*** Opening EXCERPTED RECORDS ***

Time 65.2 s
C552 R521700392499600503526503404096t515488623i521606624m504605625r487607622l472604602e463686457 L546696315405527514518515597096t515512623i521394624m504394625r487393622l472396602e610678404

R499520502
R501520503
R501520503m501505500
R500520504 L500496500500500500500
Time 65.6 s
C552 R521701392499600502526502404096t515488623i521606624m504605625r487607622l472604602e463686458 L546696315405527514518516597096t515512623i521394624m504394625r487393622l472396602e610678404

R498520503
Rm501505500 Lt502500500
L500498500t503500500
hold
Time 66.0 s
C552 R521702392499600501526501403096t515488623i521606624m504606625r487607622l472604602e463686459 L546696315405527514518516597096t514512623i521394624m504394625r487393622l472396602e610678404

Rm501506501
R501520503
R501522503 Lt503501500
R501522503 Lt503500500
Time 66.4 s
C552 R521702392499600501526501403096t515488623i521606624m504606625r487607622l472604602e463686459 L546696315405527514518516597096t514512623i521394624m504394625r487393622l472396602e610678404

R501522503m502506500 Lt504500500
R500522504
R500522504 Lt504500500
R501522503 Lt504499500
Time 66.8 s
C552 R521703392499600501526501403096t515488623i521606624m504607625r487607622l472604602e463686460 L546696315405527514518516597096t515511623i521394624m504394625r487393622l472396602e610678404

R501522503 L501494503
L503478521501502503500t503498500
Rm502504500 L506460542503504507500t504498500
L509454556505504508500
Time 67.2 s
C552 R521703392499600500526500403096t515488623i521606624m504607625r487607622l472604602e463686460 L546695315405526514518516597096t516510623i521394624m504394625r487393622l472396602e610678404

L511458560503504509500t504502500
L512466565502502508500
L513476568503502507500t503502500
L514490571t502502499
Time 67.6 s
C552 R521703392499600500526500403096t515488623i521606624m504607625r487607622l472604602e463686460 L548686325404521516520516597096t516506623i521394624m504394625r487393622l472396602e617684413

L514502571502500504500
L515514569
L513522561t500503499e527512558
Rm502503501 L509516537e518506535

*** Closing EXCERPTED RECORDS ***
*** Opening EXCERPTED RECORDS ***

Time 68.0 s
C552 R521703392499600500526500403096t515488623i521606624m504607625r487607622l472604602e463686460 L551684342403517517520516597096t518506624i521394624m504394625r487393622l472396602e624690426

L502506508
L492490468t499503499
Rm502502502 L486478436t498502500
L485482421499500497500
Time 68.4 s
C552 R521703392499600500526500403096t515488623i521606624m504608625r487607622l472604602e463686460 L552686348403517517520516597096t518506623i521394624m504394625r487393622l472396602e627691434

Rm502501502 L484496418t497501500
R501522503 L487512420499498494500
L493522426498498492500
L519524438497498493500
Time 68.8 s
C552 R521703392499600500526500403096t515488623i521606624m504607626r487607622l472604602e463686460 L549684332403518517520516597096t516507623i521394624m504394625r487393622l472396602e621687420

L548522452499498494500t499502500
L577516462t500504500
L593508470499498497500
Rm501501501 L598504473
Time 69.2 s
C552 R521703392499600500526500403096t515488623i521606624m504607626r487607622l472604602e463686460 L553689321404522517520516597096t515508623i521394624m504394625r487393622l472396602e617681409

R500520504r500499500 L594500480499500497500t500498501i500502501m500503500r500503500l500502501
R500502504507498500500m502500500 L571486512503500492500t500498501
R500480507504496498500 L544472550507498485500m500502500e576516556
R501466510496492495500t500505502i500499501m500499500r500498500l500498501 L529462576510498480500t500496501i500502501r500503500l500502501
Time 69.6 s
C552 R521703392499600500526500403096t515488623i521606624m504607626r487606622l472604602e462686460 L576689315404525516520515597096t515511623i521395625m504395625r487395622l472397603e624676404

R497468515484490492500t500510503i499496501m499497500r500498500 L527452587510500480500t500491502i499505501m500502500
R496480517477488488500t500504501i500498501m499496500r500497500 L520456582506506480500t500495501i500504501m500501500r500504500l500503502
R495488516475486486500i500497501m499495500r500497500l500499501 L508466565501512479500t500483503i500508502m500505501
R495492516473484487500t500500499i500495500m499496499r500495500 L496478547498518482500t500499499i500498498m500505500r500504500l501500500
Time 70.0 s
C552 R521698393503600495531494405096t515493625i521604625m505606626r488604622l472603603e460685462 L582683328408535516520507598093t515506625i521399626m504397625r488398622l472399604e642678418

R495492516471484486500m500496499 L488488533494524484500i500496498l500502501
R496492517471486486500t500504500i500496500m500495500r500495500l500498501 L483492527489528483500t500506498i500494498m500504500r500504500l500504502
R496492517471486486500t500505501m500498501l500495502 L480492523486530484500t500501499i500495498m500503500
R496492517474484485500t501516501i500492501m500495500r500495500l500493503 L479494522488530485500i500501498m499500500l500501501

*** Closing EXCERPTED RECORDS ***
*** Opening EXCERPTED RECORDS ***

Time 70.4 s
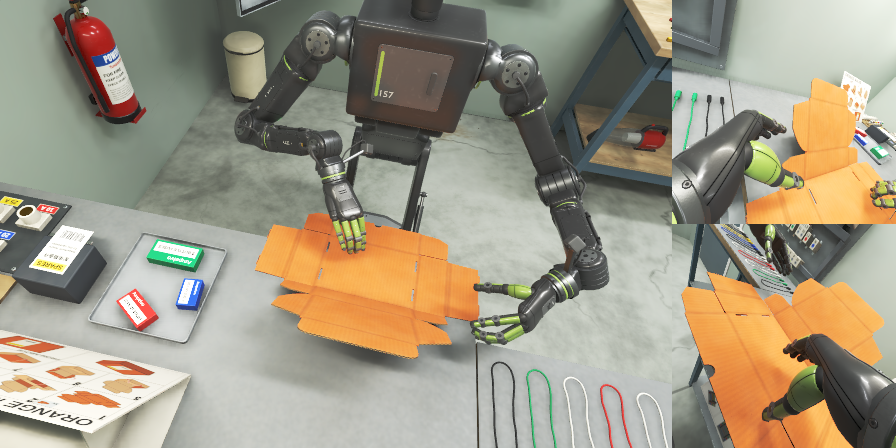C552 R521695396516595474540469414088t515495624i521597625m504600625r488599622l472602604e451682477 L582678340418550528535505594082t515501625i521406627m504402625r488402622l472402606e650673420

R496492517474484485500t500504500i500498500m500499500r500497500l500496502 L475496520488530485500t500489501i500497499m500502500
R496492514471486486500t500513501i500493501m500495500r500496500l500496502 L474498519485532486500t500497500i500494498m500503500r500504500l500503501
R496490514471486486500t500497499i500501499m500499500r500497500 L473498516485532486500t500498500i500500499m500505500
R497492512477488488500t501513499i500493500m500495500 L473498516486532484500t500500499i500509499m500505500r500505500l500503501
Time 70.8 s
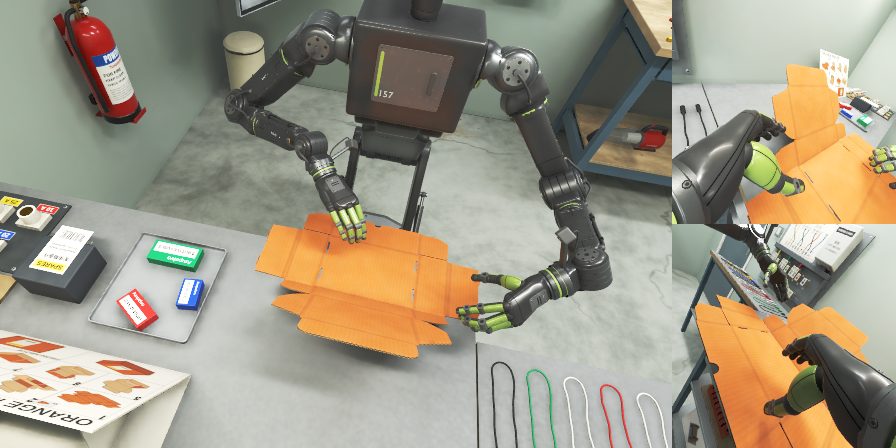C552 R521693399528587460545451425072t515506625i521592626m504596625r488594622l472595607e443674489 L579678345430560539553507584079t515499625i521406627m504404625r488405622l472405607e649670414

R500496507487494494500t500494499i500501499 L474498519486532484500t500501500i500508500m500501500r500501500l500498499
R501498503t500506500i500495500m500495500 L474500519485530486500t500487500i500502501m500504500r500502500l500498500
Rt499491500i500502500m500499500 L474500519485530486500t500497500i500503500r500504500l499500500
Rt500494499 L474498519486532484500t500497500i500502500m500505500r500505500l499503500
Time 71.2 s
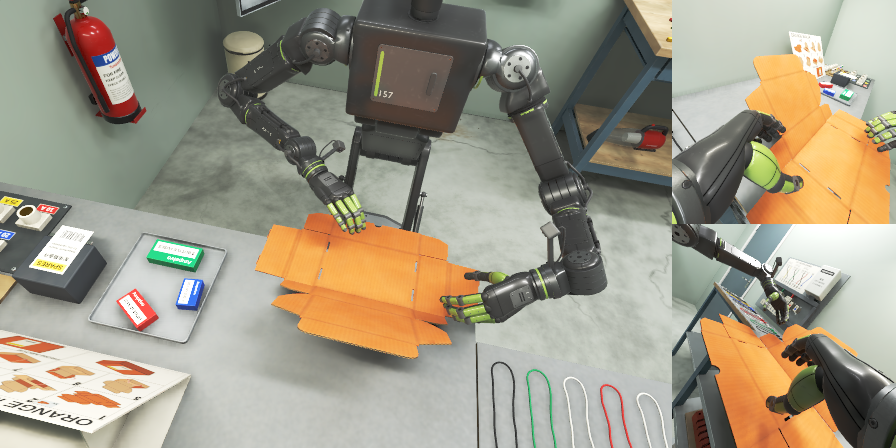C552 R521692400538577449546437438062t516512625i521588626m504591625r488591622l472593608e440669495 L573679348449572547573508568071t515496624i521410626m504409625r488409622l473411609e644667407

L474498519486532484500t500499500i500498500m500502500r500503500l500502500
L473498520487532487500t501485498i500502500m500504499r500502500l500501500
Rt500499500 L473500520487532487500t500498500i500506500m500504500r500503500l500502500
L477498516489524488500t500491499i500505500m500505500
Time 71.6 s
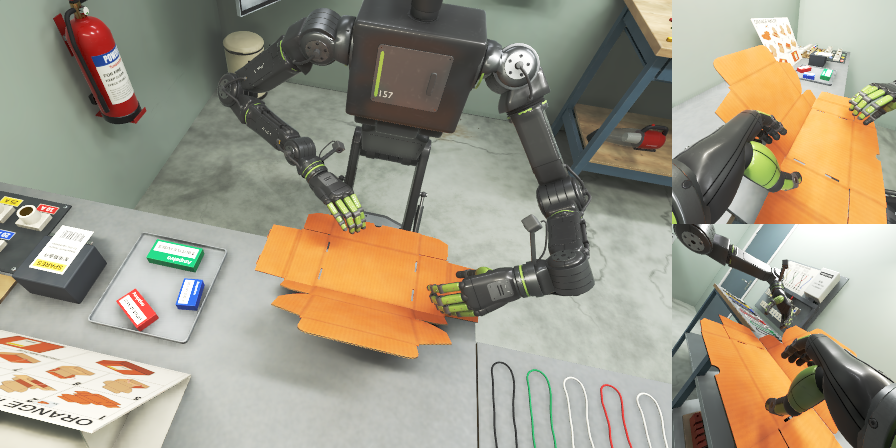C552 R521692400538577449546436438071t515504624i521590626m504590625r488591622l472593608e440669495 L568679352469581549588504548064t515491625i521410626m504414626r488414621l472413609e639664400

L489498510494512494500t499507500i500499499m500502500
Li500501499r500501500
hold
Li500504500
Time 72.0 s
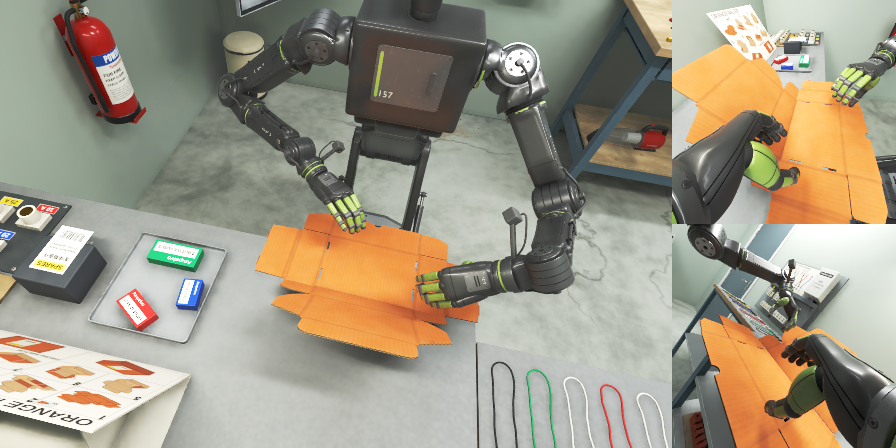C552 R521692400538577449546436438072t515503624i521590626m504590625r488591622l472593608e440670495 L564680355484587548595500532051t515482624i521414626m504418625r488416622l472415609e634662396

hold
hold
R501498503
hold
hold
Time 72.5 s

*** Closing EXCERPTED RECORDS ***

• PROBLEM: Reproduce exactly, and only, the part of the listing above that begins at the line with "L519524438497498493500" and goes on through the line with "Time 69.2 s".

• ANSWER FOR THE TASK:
L519524438497498493500
Time 68.8 s
C552 R521703392499600500526500403096t515488623i521606624m504607626r487607622l472604602e463686460 L549684332403518517520516597096t516507623i521394624m504394625r487393622l472396602e621687420

L548522452499498494500t499502500
L577516462t500504500
L593508470499498497500
Rm501501501 L598504473
Time 69.2 s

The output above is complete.